Gold’s Rise Is a Sign of Uncertain Times
Reprinted from the FT – 29/07/2020
By normal standards, the yellow metal is not an attractive investment. The current rise in gold is an indication of fear: what it primarily offers investors is an alternative to the dollar. Gold is not a particularly good investment. It yields no interest and pays no dividend: the only way its owners can earn a return is if other investors value the shiny metal more tomorrow than they did today.
For a “haven” asset, which investors can use to preserve capital in times of crisis, it is remarkably speculative: aside from some niche industrial uses, most of the permanent demand comes from jewelry. Its rise in value this week to a near-record high of $2,000 per troy ounce reflects the fact that many other options are even less attractive, rather than any intrinsic merits.
Many traditional “safe assets” such as government bonds similarly either yield nothing or will gradually lose their value thanks to inflation and negative interest rates.
As with gold, earning a return on US Treasuries relies on speculating that prices of the bonds can continue to increase. With interest rates already at virtually zero in the US and little indication that the Fed intends to drop them into negative territory, that does not strike many as a good bet. In that situation, some investors see gold, which is less vulnerable to inflation, as more attractive. The current rise in gold is also an indication of fear: what gold primarily offers investors is an alternative to the dollar.
Adjusting for changes in overall prices, the metal has been more expensive only twice before: during 2011, when a congressional standoff over the US debt ceiling and the potential for the eurozone to break up drove demand; and in the early 1980s, when a new Islamic revolutionary regime in Iran contributed to concerns that the, partly oil-driven, inflation of the 1970s would erode the value of the greenback. Its rise today once again reflects worries over the safety of investing in the world’s largest economy.
The dollar has likewise lost value this week against the euro, the British pound, and the Japanese yen.
Not only are geopolitical tensions with China rising — gold’s value also rose this year during a stand-off between the US and Iran — but the US government continues to mishandle the pandemic. A congressional stalemate over a second stimulus package has also prompted investors to look for alternatives to the international reserve currency. The dollar’s premier status owes as much to the fact there are few good alternatives to the currency as to the greenback’s own advantages. The euro, the only currency with similar standing, lacks the liquidity and depth of the greenback — though the launch of mutual bonds to pay for the bloc’s post-coronavirus recovery fund may help to change that. For some, gold is also a means to bet against fiat currencies and unrestrained money printing in general.

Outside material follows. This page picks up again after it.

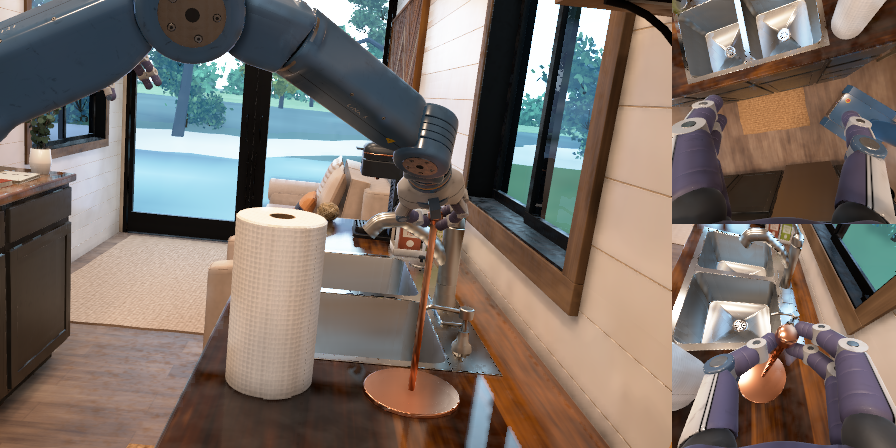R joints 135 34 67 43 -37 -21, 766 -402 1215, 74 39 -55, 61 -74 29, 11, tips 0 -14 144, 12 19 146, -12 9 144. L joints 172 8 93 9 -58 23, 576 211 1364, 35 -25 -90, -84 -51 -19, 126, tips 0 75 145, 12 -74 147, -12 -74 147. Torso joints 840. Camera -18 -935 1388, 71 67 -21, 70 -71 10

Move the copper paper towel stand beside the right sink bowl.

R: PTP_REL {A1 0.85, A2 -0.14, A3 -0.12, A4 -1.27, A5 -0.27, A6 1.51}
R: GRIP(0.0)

This is the backdrop against which the Federal Reserve, currently in an interest rate meeting that will end on Wednesday, will announce its latest decision. The members of its rate-setting committee should ignore the decline in the dollar which, if anything, provides relief to US exporters and a bit of extra monetary stimulus. There is little, however, they can do to help the American economy at the moment: market trading is orderly and, until the virus is contained, even cheaper money — whether through negative interest rates or yield curve control — will do little to boost growth.
Gold’s rise may be overdone.
History suggests that it rarely maintains these sorts of levels and the wave of fear over the future of the US and the world economy that propels it eventually breaks. For the moment, those fears are grounded, but gold’s disadvantages may soon become clear again.